SOUTH CHARLESTON, W.Va. -- Jeremiah Gibson, a first-grade student at Bridgeview Elementary School, drew monkey bars, a pool and a curvy slide.
"I hope there are bouncy toys," he said.
Gibson's and other local children's ideas will be used to inspire the design for the new Second Avenue Playground in South Charleston, which will replace the existing 40-year-old wooden play area.
South Charleston was chosen by Kaboom, a national nonprofit dedicated to "saving play," as the location for a one-of-a-kind "multigenerational playground."
The site not only will provide the children at St. John Heart and Hand Daycare a new place to play, but also will offer shaded areas, exercise stations and shelters for adults.
"It's not just about a playground.

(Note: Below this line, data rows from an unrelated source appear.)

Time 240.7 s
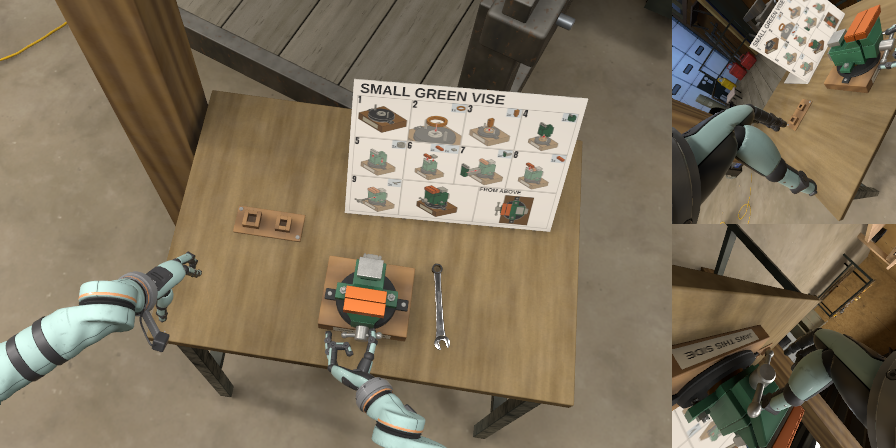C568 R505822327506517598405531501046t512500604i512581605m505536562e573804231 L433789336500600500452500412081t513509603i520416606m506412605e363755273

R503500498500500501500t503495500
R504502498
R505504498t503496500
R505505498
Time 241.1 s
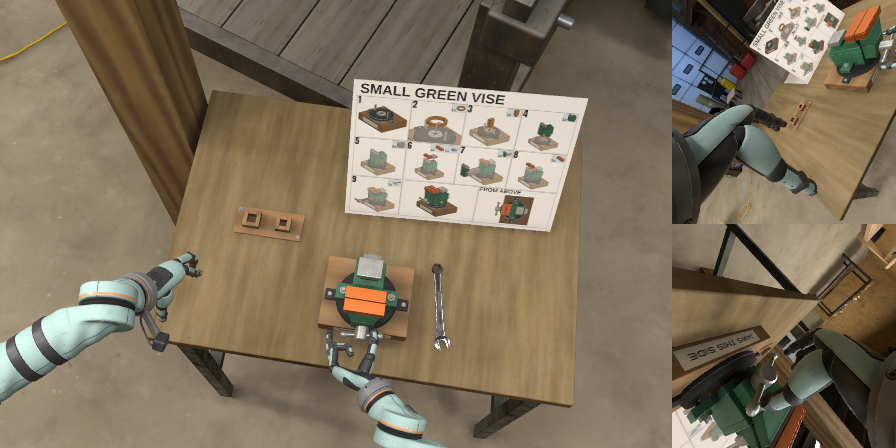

It's really about bringing people together and teaching kids what being a community really means," said Kaboom project manager Lauren Allen. "These kids deserve something nice to play on."
More than 200 volunteers from the South Charleston community and Humana, a health-care company providing 90 percent of the funding for the project, will build the playground on Oct. 20.

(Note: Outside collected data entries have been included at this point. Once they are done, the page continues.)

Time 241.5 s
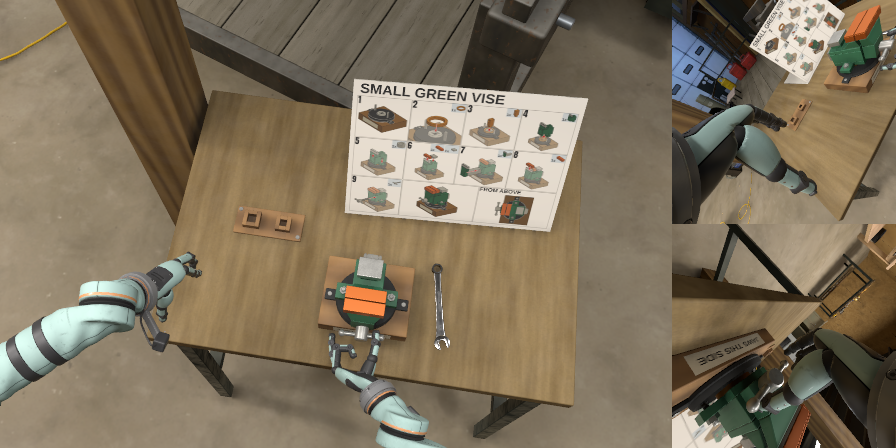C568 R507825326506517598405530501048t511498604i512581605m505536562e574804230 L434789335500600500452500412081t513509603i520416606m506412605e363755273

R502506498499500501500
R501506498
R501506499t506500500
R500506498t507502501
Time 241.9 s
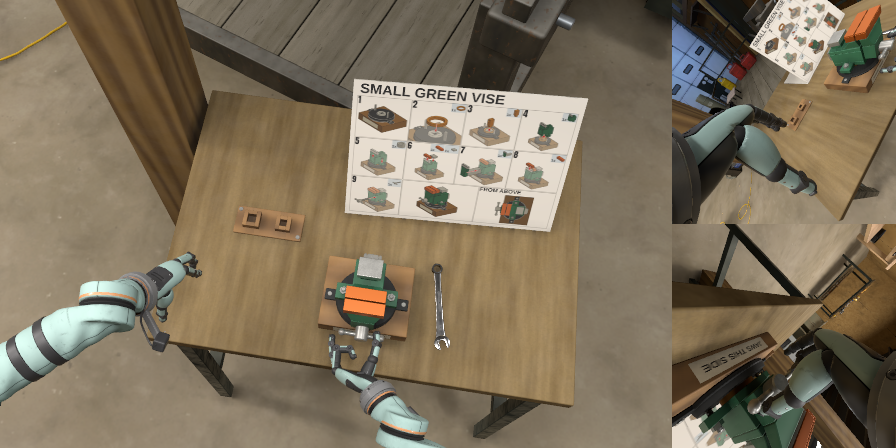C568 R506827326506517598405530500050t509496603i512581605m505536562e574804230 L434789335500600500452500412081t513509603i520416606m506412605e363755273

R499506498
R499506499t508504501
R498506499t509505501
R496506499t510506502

"We're going to get this thing built in one day, no matter what -- rain or shine," Allen said. "It's about teaching kids teamwork."
South Charleston City Councilwoman Kathleen Walker said it is important to create something for all ages, and the new playground is designed for "everyone from 2 to 100.
"We have great kids who deserve nice things to play on, and we have an older population that deserves a great place to read a book. We wanted to make sure it was comfortable for everyone," she said. "We're teaching our kids that it's important to pay it forward in a really cool way."
Adults and children from the community met Wednesday at the LaBelle Theater to make their suggestions for the new playground. Requests included picnic areas, gardening plots and walking pathways.
"The kids are so excited. This is a great opportunity for them to say they've really made a change in their community," said Nancy Davis, director of St. John Heart and Hand Daycare. "It means a lot to them, and that means a lot to us."